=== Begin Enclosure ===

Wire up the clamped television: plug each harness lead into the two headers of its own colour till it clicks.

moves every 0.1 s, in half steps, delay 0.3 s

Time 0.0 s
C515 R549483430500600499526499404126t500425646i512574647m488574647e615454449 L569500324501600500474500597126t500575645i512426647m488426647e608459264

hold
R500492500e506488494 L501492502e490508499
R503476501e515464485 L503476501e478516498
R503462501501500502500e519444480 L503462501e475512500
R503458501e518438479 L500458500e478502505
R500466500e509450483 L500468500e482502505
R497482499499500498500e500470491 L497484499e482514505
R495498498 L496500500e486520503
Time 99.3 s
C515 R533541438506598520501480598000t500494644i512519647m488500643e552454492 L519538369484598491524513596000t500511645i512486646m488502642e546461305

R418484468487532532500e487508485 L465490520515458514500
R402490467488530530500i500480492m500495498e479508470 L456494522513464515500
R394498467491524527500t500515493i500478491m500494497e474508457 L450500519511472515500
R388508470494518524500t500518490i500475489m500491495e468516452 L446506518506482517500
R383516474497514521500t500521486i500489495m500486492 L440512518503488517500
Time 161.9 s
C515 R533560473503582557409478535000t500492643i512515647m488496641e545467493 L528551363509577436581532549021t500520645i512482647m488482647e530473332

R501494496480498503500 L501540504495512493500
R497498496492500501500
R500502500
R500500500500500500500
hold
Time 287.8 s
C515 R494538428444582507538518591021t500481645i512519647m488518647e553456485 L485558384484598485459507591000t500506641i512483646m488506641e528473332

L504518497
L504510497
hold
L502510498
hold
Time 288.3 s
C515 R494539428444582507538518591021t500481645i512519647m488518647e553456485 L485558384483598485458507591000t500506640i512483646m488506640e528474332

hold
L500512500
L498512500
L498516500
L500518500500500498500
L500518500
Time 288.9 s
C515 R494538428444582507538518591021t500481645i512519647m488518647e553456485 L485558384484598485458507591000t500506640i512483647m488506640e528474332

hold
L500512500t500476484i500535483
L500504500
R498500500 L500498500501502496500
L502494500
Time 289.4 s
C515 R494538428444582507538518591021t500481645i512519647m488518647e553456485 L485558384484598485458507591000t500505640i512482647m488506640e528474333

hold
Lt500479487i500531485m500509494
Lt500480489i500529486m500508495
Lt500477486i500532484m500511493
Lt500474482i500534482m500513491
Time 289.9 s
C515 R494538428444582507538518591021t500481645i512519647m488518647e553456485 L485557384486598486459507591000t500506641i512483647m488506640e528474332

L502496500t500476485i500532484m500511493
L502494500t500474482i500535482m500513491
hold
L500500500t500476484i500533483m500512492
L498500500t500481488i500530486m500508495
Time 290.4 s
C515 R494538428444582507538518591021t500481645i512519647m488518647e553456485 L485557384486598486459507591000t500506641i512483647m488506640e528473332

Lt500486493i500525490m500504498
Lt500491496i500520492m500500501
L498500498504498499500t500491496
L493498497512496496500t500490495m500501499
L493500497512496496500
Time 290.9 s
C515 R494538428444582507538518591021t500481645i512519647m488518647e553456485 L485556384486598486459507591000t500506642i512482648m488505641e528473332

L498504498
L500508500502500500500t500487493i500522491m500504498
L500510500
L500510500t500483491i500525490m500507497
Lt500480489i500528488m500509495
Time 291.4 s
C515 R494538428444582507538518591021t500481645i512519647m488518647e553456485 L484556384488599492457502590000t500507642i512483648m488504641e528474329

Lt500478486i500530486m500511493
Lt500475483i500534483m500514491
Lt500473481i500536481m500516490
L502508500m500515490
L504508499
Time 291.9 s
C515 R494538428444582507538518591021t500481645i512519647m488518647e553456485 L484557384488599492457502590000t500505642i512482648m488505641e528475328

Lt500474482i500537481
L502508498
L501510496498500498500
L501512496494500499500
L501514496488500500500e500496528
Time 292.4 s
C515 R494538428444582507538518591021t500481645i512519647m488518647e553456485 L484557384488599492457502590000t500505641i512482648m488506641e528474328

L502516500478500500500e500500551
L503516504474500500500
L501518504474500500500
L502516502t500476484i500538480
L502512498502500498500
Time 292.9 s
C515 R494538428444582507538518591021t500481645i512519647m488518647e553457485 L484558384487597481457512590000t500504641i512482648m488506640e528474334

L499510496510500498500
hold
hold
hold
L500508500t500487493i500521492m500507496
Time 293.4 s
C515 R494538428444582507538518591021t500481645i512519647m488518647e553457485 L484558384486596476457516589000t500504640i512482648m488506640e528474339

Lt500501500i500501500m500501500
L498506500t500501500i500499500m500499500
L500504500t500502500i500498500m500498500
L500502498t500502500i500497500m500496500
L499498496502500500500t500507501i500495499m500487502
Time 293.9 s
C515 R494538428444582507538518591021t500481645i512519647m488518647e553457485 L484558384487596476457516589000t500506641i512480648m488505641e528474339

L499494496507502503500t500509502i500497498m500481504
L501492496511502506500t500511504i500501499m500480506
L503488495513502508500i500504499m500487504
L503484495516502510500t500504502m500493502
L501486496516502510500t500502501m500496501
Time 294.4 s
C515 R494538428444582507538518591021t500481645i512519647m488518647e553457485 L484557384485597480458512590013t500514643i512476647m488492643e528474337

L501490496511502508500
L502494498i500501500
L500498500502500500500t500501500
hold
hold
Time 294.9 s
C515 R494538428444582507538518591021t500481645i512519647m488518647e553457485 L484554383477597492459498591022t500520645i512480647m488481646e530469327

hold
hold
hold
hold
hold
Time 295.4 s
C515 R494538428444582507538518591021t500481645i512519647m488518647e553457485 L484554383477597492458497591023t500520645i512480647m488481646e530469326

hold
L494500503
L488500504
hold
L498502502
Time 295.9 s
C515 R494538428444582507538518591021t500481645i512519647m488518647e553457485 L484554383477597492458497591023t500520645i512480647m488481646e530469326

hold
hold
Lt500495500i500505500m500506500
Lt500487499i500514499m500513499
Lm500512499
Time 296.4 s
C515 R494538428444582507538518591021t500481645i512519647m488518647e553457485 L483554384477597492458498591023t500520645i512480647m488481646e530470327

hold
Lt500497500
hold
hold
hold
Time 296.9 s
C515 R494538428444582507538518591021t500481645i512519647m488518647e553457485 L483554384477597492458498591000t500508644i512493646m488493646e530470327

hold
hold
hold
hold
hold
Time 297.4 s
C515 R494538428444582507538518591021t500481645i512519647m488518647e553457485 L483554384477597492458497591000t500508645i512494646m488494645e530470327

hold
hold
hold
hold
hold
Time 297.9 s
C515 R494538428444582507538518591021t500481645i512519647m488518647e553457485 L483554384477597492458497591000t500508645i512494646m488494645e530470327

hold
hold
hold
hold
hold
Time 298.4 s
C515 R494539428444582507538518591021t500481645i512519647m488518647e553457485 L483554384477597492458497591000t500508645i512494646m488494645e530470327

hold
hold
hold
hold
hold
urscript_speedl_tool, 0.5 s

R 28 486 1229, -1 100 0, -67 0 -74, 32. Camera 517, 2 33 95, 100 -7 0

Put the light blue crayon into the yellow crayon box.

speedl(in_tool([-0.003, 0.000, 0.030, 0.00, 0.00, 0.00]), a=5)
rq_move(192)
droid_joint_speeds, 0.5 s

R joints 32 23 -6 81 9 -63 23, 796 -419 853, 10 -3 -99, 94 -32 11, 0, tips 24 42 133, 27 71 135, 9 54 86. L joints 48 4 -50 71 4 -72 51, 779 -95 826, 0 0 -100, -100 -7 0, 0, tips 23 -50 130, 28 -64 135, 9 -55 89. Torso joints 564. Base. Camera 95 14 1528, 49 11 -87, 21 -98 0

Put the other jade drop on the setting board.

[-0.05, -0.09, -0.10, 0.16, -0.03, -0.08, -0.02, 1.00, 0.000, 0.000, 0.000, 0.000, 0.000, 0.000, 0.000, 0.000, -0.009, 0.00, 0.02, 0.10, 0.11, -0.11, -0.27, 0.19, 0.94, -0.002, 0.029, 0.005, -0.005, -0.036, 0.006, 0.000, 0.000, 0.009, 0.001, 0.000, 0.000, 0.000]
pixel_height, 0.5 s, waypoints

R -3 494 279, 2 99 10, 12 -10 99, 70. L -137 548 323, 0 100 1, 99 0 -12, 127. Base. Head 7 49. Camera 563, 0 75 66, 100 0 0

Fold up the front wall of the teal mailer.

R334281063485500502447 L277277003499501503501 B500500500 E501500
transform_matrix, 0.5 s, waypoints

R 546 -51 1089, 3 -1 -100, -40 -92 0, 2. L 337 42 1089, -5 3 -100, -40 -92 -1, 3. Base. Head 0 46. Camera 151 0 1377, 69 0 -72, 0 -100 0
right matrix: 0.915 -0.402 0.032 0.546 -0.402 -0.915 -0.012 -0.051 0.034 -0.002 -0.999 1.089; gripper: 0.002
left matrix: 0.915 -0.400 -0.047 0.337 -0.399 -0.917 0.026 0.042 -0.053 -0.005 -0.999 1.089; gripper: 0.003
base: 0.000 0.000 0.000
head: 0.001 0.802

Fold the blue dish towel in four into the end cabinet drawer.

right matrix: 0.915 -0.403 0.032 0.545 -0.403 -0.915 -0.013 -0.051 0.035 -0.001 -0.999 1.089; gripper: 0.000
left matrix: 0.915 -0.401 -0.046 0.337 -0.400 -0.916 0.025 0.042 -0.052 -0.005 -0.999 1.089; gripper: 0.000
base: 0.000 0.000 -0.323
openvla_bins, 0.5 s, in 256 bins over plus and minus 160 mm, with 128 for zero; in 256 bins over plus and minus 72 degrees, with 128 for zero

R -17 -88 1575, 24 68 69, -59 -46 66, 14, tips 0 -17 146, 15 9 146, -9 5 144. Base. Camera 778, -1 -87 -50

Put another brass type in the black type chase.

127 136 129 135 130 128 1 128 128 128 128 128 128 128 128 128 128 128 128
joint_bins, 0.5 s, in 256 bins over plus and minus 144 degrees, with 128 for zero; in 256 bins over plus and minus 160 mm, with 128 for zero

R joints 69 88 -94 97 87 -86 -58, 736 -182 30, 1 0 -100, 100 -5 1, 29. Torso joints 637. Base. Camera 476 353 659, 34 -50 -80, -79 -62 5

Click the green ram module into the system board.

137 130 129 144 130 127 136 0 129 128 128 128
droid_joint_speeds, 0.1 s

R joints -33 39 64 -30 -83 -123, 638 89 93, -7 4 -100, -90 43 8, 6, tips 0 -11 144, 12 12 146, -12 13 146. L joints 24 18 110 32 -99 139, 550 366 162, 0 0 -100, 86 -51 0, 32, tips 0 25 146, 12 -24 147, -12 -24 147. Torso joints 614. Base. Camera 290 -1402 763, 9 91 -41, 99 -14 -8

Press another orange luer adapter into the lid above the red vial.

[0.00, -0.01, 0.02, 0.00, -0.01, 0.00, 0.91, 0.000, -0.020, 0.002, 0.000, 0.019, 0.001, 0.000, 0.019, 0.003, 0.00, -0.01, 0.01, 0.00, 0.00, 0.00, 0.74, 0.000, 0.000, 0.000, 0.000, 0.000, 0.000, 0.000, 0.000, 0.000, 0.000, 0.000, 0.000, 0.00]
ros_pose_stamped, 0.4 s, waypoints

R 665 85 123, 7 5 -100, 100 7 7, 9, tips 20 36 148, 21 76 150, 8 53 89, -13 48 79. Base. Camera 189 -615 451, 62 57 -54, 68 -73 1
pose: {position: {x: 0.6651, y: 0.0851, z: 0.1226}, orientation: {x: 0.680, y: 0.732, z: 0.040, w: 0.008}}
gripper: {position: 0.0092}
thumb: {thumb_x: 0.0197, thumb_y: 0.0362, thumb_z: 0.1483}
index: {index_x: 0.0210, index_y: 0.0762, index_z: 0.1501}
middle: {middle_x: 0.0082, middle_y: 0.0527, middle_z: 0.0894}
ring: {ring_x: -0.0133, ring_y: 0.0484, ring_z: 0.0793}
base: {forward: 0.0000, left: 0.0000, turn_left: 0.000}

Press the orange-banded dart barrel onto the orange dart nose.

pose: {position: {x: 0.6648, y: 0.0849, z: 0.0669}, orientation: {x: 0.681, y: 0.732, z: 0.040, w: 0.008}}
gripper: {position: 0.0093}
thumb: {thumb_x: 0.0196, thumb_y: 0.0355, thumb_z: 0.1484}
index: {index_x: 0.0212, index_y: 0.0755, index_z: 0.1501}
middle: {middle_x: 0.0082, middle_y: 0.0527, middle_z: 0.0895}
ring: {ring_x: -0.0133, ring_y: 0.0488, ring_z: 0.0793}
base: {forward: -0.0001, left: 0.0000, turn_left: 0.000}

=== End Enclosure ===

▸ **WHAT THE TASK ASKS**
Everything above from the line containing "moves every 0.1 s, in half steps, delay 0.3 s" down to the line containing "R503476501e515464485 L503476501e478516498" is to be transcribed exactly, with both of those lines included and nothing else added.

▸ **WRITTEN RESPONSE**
moves every 0.1 s, in half steps, delay 0.3 s

Time 0.0 s
C515 R549483430500600499526499404126t500425646i512574647m488574647e615454449 L569500324501600500474500597126t500575645i512426647m488426647e608459264

hold
R500492500e506488494 L501492502e490508499
R503476501e515464485 L503476501e478516498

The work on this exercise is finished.